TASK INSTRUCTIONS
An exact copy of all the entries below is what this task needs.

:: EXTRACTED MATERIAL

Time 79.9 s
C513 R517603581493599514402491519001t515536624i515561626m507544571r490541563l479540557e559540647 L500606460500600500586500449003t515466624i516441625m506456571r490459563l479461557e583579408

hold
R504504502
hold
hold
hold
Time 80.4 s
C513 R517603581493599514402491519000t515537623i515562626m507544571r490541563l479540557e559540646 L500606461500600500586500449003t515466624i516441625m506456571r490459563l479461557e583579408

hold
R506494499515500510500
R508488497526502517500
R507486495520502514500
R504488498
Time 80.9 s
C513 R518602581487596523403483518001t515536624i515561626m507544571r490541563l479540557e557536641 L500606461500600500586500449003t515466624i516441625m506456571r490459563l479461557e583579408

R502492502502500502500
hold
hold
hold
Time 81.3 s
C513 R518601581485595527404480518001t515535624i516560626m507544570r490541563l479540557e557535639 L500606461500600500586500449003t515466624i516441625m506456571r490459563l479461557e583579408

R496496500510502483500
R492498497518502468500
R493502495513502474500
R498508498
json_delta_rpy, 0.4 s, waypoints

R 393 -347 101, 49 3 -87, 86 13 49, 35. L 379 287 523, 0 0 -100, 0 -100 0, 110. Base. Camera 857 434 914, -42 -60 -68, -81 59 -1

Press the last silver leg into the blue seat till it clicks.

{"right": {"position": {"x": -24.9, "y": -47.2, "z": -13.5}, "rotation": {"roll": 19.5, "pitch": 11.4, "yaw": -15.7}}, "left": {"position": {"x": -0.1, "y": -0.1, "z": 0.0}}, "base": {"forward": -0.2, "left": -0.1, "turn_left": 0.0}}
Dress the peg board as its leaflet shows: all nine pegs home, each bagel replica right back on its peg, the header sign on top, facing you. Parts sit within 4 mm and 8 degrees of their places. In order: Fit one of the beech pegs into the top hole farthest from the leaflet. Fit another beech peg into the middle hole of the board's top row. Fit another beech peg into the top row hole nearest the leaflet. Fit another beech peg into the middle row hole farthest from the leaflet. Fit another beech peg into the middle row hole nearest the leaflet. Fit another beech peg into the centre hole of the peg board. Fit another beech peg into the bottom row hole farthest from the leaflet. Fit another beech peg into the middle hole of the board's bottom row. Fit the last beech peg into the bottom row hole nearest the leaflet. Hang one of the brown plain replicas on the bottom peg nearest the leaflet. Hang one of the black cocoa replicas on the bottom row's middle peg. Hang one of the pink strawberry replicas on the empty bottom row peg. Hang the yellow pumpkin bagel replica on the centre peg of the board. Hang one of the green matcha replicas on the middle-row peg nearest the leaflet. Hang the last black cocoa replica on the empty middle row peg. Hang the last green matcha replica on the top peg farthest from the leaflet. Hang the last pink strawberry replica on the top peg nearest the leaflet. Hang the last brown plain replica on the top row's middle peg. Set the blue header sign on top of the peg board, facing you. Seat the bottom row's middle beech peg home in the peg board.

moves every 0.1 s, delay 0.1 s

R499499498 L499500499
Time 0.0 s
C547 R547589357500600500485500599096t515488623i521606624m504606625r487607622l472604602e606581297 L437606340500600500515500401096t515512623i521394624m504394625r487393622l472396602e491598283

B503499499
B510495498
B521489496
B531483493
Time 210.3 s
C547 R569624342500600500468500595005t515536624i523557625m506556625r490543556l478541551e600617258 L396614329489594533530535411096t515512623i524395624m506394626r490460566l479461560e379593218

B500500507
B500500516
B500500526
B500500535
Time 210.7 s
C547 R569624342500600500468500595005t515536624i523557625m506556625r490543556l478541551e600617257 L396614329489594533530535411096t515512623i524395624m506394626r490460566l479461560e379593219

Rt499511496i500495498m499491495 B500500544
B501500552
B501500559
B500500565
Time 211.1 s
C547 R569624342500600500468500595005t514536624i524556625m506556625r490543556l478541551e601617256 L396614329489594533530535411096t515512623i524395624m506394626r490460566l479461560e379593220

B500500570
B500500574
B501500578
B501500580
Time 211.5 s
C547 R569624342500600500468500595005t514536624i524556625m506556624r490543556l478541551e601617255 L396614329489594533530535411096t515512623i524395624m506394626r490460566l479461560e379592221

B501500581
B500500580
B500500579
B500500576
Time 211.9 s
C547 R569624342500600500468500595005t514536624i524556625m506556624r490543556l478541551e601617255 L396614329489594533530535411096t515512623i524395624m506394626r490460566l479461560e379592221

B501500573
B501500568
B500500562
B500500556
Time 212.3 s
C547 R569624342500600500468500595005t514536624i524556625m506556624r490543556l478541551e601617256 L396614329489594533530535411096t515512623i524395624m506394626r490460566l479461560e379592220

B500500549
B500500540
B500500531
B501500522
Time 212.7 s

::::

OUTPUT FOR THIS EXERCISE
Time 79.9 s
C513 R517603581493599514402491519001t515536624i515561626m507544571r490541563l479540557e559540647 L500606460500600500586500449003t515466624i516441625m506456571r490459563l479461557e583579408

hold
R504504502
hold
hold
hold
Time 80.4 s
C513 R517603581493599514402491519000t515537623i515562626m507544571r490541563l479540557e559540646 L500606461500600500586500449003t515466624i516441625m506456571r490459563l479461557e583579408

hold
R506494499515500510500
R508488497526502517500
R507486495520502514500
R504488498
Time 80.9 s
C513 R518602581487596523403483518001t515536624i515561626m507544571r490541563l479540557e557536641 L500606461500600500586500449003t515466624i516441625m506456571r490459563l479461557e583579408

R502492502502500502500
hold
hold
hold
Time 81.3 s
C513 R518601581485595527404480518001t515535624i516560626m507544570r490541563l479540557e557535639 L500606461500600500586500449003t515466624i516441625m506456571r490459563l479461557e583579408

R496496500510502483500
R492498497518502468500
R493502495513502474500
R498508498
json_delta_rpy, 0.4 s, waypoints

R 393 -347 101, 49 3 -87, 86 13 49, 35. L 379 287 523, 0 0 -100, 0 -100 0, 110. Base. Camera 857 434 914, -42 -60 -68, -81 59 -1

Press the last silver leg into the blue seat till it clicks.

{"right": {"position": {"x": -24.9, "y": -47.2, "z": -13.5}, "rotation": {"roll": 19.5, "pitch": 11.4, "yaw": -15.7}}, "left": {"position": {"x": -0.1, "y": -0.1, "z": 0.0}}, "base": {"forward": -0.2, "left": -0.1, "turn_left": 0.0}}
Dress the peg board as its leaflet shows: all nine pegs home, each bagel replica right back on its peg, the header sign on top, facing you. Parts sit within 4 mm and 8 degrees of their places. In order: Fit one of the beech pegs into the top hole farthest from the leaflet. Fit another beech peg into the middle hole of the board's top row. Fit another beech peg into the top row hole nearest the leaflet. Fit another beech peg into the middle row hole farthest from the leaflet. Fit another beech peg into the middle row hole nearest the leaflet. Fit another beech peg into the centre hole of the peg board. Fit another beech peg into the bottom row hole farthest from the leaflet. Fit another beech peg into the middle hole of the board's bottom row. Fit the last beech peg into the bottom row hole nearest the leaflet. Hang one of the brown plain replicas on the bottom peg nearest the leaflet. Hang one of the black cocoa replicas on the bottom row's middle peg. Hang one of the pink strawberry replicas on the empty bottom row peg. Hang the yellow pumpkin bagel replica on the centre peg of the board. Hang one of the green matcha replicas on the middle-row peg nearest the leaflet. Hang the last black cocoa replica on the empty middle row peg. Hang the last green matcha replica on the top peg farthest from the leaflet. Hang the last pink strawberry replica on the top peg nearest the leaflet. Hang the last brown plain replica on the top row's middle peg. Set the blue header sign on top of the peg board, facing you. Seat the bottom row's middle beech peg home in the peg board.

moves every 0.1 s, delay 0.1 s

R499499498 L499500499
Time 0.0 s
C547 R547589357500600500485500599096t515488623i521606624m504606625r487607622l472604602e606581297 L437606340500600500515500401096t515512623i521394624m504394625r487393622l472396602e491598283

B503499499
B510495498
B521489496
B531483493
Time 210.3 s
C547 R569624342500600500468500595005t515536624i523557625m506556625r490543556l478541551e600617258 L396614329489594533530535411096t515512623i524395624m506394626r490460566l479461560e379593218

B500500507
B500500516
B500500526
B500500535
Time 210.7 s
C547 R569624342500600500468500595005t515536624i523557625m506556625r490543556l478541551e600617257 L396614329489594533530535411096t515512623i524395624m506394626r490460566l479461560e379593219

Rt499511496i500495498m499491495 B500500544
B501500552
B501500559
B500500565
Time 211.1 s
C547 R569624342500600500468500595005t514536624i524556625m506556625r490543556l478541551e601617256 L396614329489594533530535411096t515512623i524395624m506394626r490460566l479461560e379593220

B500500570
B500500574
B501500578
B501500580
Time 211.5 s
C547 R569624342500600500468500595005t514536624i524556625m506556624r490543556l478541551e601617255 L396614329489594533530535411096t515512623i524395624m506394626r490460566l479461560e379592221

B501500581
B500500580
B500500579
B500500576
Time 211.9 s
C547 R569624342500600500468500595005t514536624i524556625m506556624r490543556l478541551e601617255 L396614329489594533530535411096t515512623i524395624m506394626r490460566l479461560e379592221

B501500573
B501500568
B500500562
B500500556
Time 212.3 s
C547 R569624342500600500468500595005t514536624i524556625m506556624r490543556l478541551e601617256 L396614329489594533530535411096t515512623i524395624m506394626r490460566l479461560e379592220

B500500549
B500500540
B500500531
B501500522
Time 212.7 s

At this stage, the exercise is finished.